I love carbs. Potatoes, pasta, rice. You name a carb, I love it.
I also love finding new ways to eat carbs. I get that sauce isn’t a new way to eat pasta, but inventing new sauces is like a hobby for me. Ultra-specific, I know.
Usually, the sauces I make are savory and spicy. But when I got an adorable jar of honey from Catskill Provisions, (along with some honey infused whiskey) I thought, “Why shouldn’t pasta sauce be sweet?” Then I was reminded of the movie Elf when Will Ferrell pours maple syrup over the family’s spaghetti. Okay, so a totally sweet sauce is probably not the best idea. But maybe spicy and sweet?
And so my Spicy Sweet Sausage Spaghetti Sauce recipe was born.
Here’s how I made it, but if you want to substitute some ingredients to make it vegetarian (or to avoid a vegetable you hate), that’s cool too. As a reminder, I usually make enough food for two… or maybe three people if you have a little more self control than me. Whatever.
First, get your pasta water boiling. Pro tip: put the salt and oil in the water while it’s still cold. For unknown science reasons, this seems to make for better pasta. I used linguini, but you could use tagliatelle or conchiglie or farfalle. Farfalle is my fave; the little bow ties are so cute!
Anyway, in a small bowl– I’m talking like, tiny, here– I mixed two spoon-fulls of honey with enough balsamic vinegar to make the honey liquid enough to pour. Please get your honey from a company that takes good care of their bees! I used Catskill Provisions’ raw wildflower fall honey because they are socially conscious and environmentally friendly, and Kim approved.
With the pan warming up, I cut up half a package of kielbasa into half circles.

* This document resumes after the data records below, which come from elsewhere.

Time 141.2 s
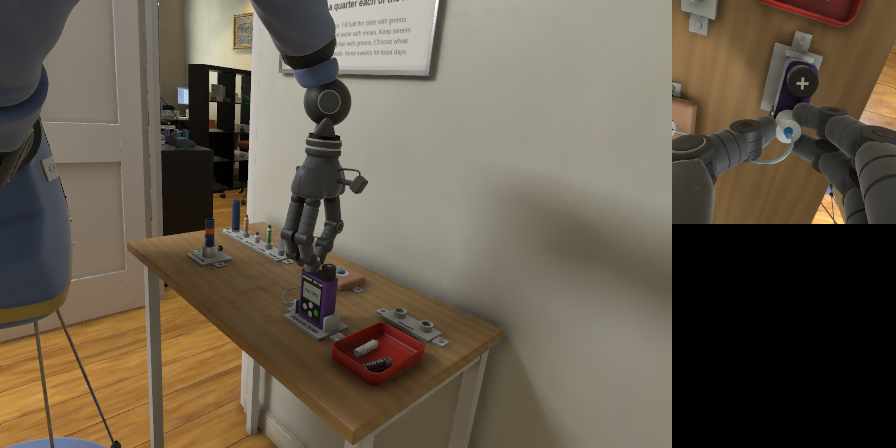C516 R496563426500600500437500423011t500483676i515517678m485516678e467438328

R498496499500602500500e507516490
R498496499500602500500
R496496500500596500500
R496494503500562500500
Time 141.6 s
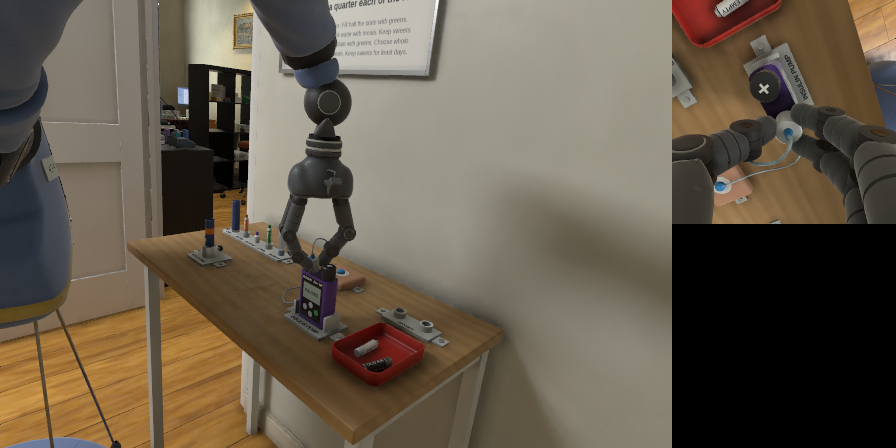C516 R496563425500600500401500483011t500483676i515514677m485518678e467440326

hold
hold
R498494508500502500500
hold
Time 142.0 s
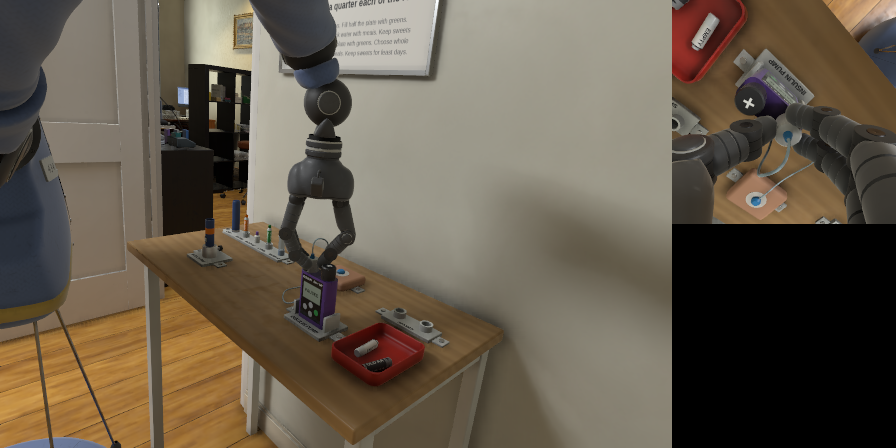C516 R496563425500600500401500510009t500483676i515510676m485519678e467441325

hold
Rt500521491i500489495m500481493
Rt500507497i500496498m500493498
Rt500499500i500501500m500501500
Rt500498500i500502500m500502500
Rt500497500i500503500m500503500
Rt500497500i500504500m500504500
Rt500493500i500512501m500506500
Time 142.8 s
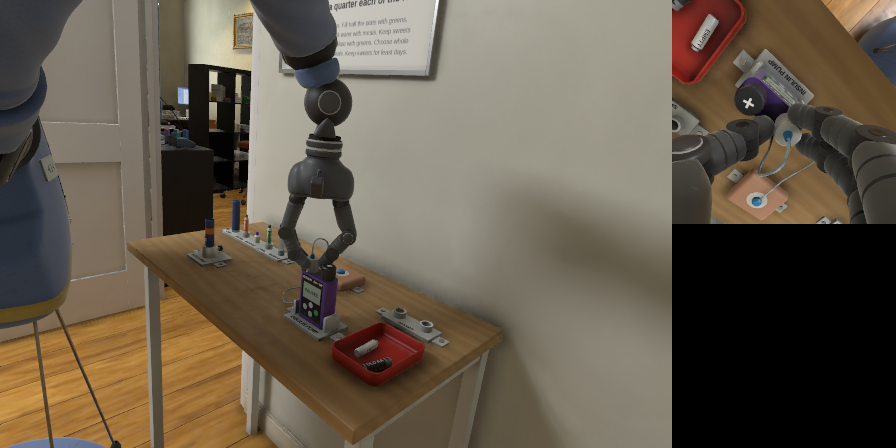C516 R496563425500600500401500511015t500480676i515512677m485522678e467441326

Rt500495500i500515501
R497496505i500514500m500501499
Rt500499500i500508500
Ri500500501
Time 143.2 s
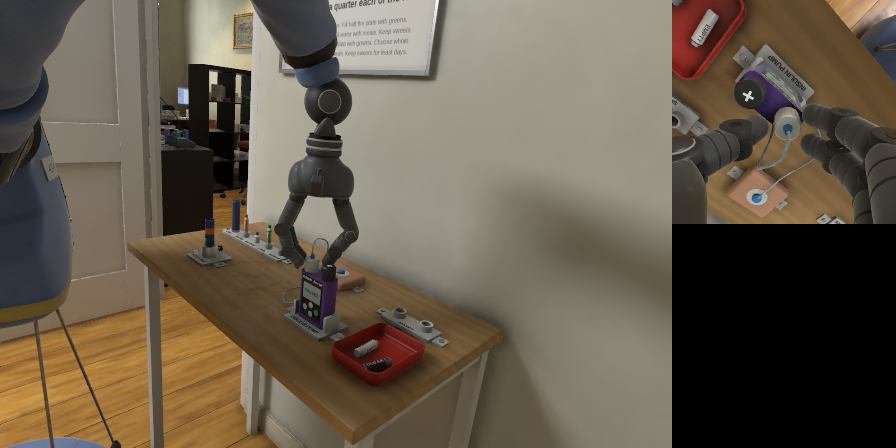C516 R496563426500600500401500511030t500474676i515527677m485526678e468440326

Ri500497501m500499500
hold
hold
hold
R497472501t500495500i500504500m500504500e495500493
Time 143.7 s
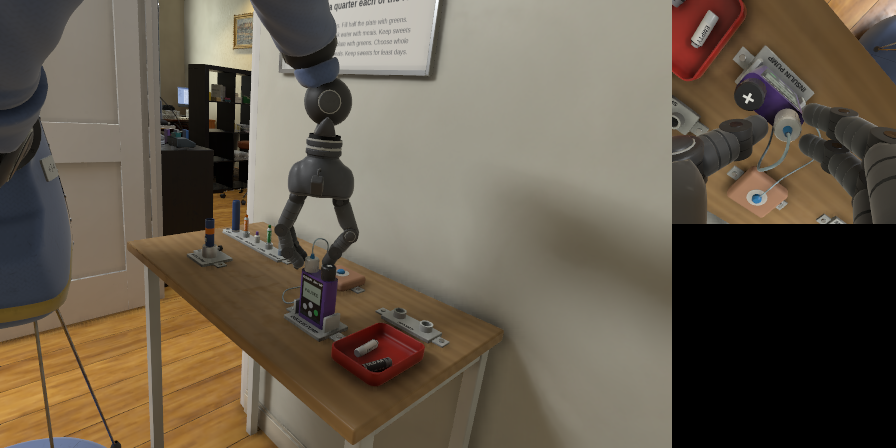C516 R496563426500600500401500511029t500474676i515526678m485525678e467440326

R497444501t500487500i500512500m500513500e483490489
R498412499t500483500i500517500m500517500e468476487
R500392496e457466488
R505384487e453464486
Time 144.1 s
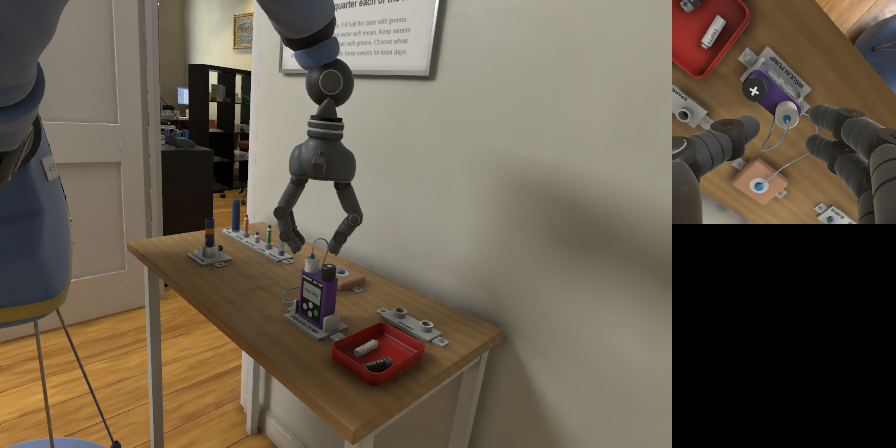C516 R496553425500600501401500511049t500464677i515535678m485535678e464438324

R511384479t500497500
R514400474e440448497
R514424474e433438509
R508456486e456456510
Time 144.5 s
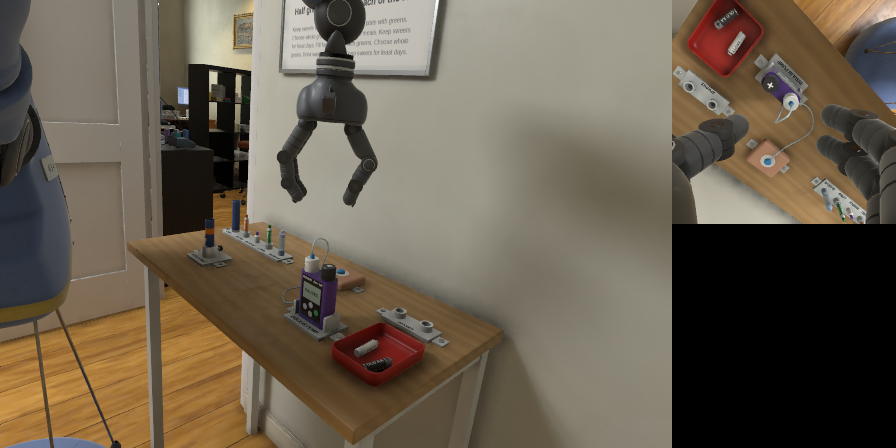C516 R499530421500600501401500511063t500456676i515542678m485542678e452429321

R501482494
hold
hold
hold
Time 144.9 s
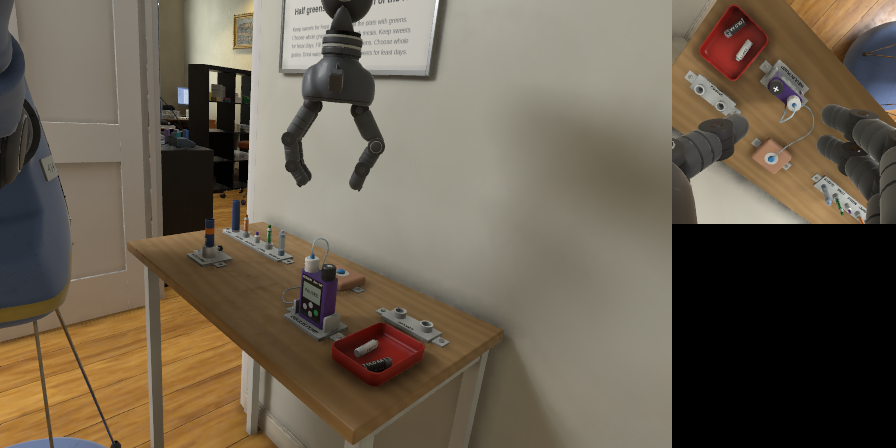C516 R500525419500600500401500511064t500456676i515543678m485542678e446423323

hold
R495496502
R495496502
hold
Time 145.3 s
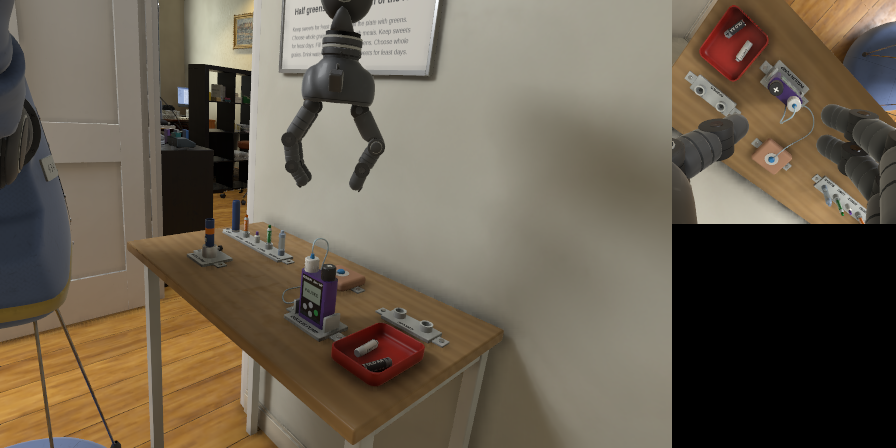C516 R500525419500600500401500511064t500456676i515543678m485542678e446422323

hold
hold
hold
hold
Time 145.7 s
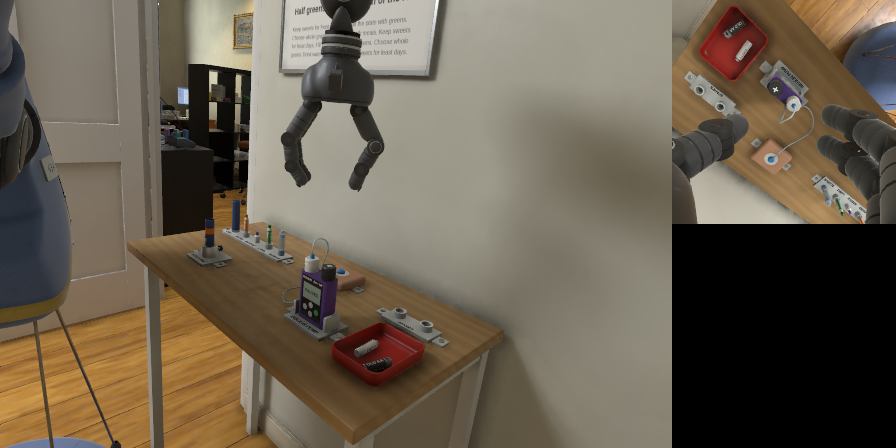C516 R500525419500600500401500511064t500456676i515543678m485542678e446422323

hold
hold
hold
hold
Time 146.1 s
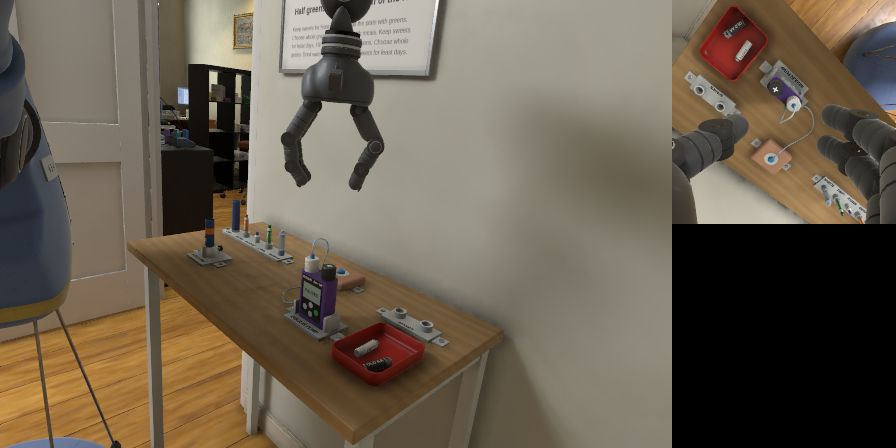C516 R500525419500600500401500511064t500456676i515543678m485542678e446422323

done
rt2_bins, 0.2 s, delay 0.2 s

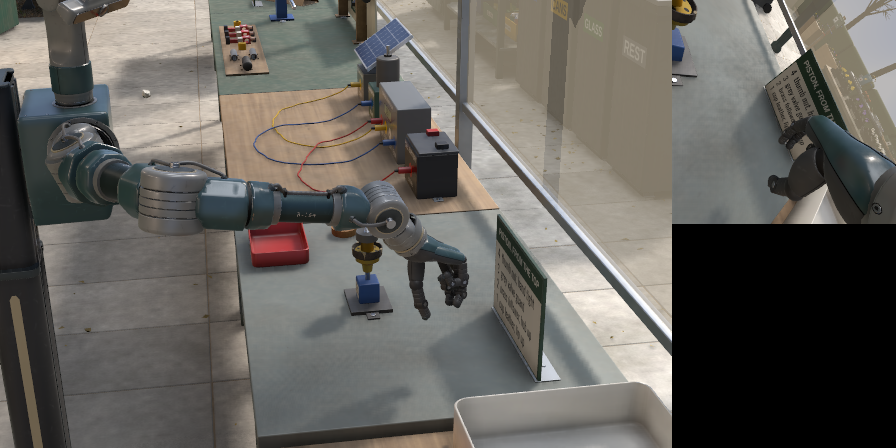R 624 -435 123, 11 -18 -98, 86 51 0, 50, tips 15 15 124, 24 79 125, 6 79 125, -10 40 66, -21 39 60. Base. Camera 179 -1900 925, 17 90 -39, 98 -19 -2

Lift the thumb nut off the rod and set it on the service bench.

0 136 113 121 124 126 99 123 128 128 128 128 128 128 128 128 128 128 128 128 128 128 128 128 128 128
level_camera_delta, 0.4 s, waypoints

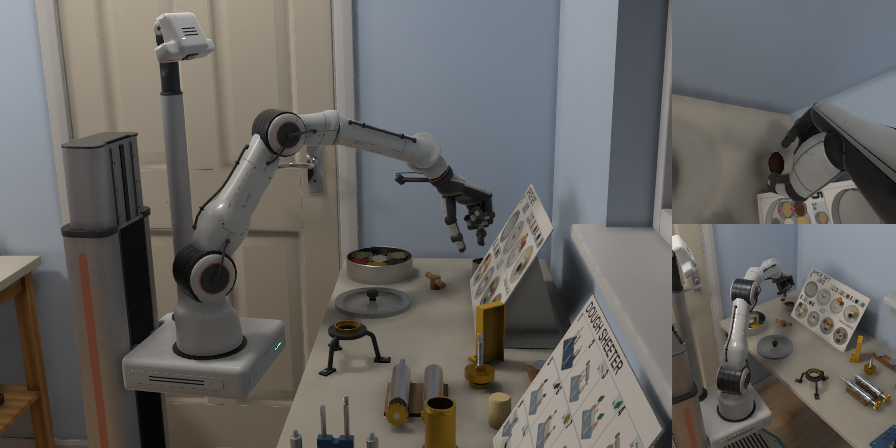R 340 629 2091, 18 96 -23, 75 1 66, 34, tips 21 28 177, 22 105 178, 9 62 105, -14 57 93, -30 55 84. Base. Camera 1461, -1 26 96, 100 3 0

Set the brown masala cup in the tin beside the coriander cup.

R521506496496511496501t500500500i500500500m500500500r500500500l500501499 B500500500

You could substitute this sausage for some vegetarian sausage if that’s your thing.
I put the sausage in the warm pan without any oil, because there’s plenty of fats in the meat already. Then, I poured the honey/balsamic mixture over the sausage. In addition to making the honey a little more viscous, the balsamic caramelizes the outside of the meat just a tiny bit.
When most of the liquid is absorbed by the sausage, add chili flakes (or real chili peppers!) to the pan. I ordinarily would use chopped chili peppers in my spicy food, but we’re moving soon, and we have a huge container of chili flakes to use up before then. Also, it’s really just more convenient.
Now is where you get to dictate the recipe– the vegetables. I put in mushrooms and green onions and more chili flakes. I told you this was going to be spicy! If you don’t like these ingredients or don’t have them in your fridge, here are some other suggestions: zucchini, eggplant, regular onions, bell peppers, carrots, olives, spinach, artichokes, cauliflower… I guess you could add broccoli, but why would you want to? It’s my veggie nemesis. Basically, just use the veggies you want. Don’t ruin your sauce with a vegetable you don’t like. Looking at you broccoli.
Once your chosen veggies are mostly cooked, add the diced tomatoes. Use one big, fat tomato or two medium ones. Cover and let it stew until there’s some liquid from the tomatoes, but not so much that it’s watery, ya know? Unless you like your sauce to be really juicy. Not judging.
Though, I will judge you if you cook your pasta into a gooey mush. That’s a serious crime. So, go check on your pasta, and if its al dente, drain it! Another pro tip: if you leave the pasta in the pan while you wait for the sauce to be done, it will get all stuck together. Don’t do that– either plate it or leave it in the colander. And for Pete’s sake, don’t rinse your pasta after it’s cooked. That’s another no-no.
Alright, so the food should be done. Pasta + Spicy Sweet Sausage Spaghetti Sauce = happiness. The sweet and spicy dichotomy of the sauce really brings out interesting flavors. The honey I used was particularly smoky, so that added a whole other delicious dimension.
Who are we kidding, pasta = happiness. Please let me know if you try this recipe! I want to hear what you think. Happy carb-eating!